On April 21, 2015, the Federal Minister of Finance, Joe Oliver, presented the majority government’s budget and we’ve highlighted some of the tax initiatives that may affect our clients.
Small Business Tax Rate
The small business tax rate will be reduced from 11% to 9% as follows:
- January 1, 2016 – 10.5%
- January 1, 2017 – 10%
- January 1, 2018 – 9.5%
- January 1, 2019 – 9%
The reduction in the small business rate will be pro-rated for corporations with taxation years that straddle these dates.

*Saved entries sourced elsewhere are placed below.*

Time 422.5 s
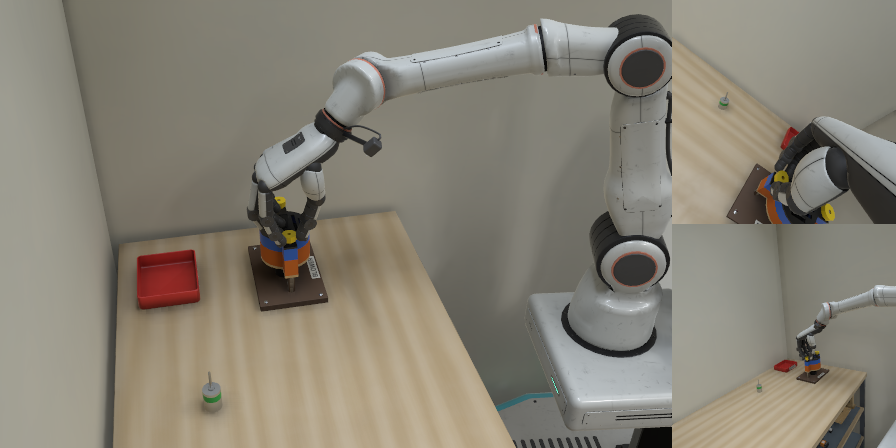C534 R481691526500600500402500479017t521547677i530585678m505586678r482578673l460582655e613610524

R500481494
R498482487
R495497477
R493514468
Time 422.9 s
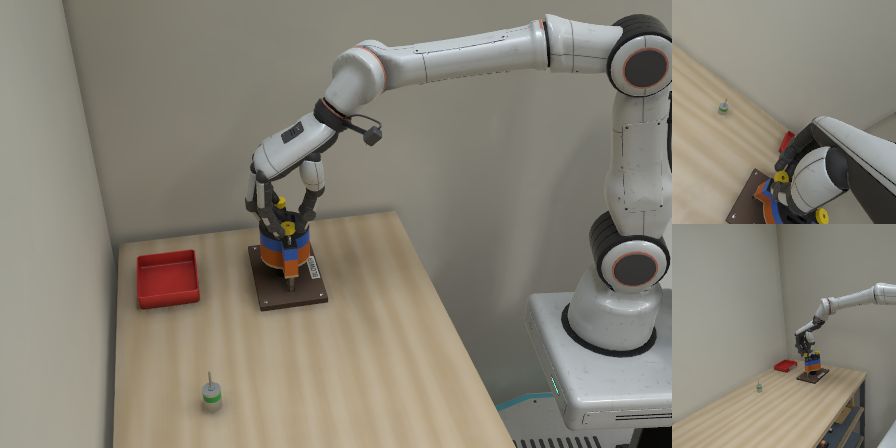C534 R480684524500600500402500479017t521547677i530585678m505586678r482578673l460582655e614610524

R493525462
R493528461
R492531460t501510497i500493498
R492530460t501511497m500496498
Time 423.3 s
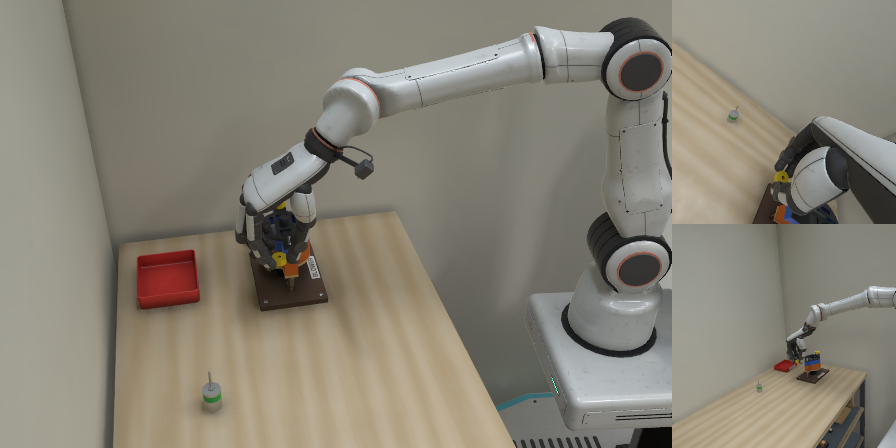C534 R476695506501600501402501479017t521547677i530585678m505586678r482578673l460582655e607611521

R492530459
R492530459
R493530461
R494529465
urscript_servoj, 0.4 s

Tax Avoidance of Corporate Capital Gains – Section 55
Stemming from a recent decision by the Tax Court of Canada that involved the creation of an unrealized capital loss that was used to avoid capital gains tax on the sale of another property, the budget proposes to amend section 55 to ensure that it applies where one of the purposes for a dividend is to effect a significant reduction in the fair market value of any share or significant increase in the total cost of properties of the dividend recipient. Other related rules are also proposed to ensure this amendment is not circumvented.
The budget also proposes to make a number of additional changes to the wording and structure of section 55, including changes:
- so that any dividend to which section 55 applies will be treated as a gain from the disposition of capital property for the year, rather than being added to proceeds
- that amend the exception for dividends received in certain related party transactions such that it will only apply to dividends that are received as a result of shares being redeemed, acquired or cancelled, and
- that address the use of stock dividends
The above measures apply to dividends received after April 20, 2015.

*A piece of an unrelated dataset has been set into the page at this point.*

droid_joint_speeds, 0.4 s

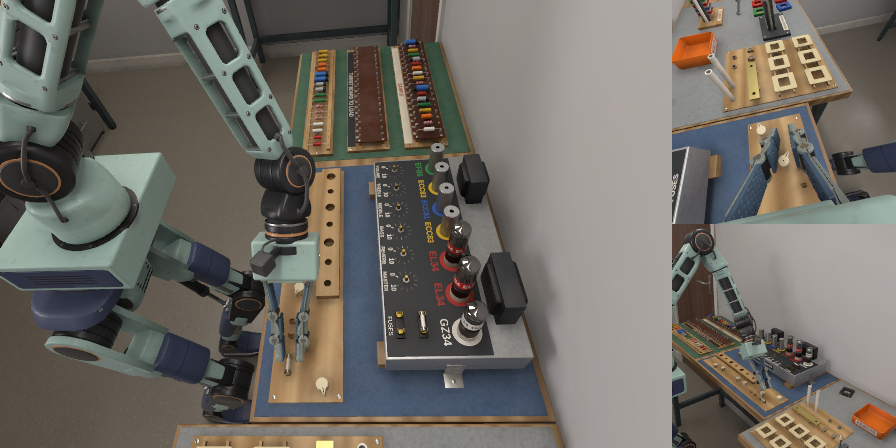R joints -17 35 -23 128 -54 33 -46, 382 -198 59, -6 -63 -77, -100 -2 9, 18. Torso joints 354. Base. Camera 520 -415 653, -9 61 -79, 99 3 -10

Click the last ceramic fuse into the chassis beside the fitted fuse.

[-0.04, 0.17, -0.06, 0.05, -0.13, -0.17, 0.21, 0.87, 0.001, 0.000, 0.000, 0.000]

Lowering the EI Premium Rate in 2017
In 2017, the government will implement the seven-year break-even EI premium rate-setting mechanism, which will ensure that EI premiums are no higher than needed to pay for the EI program over time.
This is expected to reduce the EI premium rate from $1.88 in 2016 to an estimated $1.49 in 2017.
Tax-Free Savings Account (TFSA)
Starting in 2015, the annual TFSA contribution limit will increase from $5,500 to $10,000 and will remain at this level for subsequent years. The limit will no longer be indexed to inflation.
Home Accessibility Tax Credit
Effective 2016, eligible individuals who spend up to $10,000 on eligible expenditures in respect of qualifying individuals (seniors and certain persons with disabilities) can claim a non-refundable tax credit of up to $1,500.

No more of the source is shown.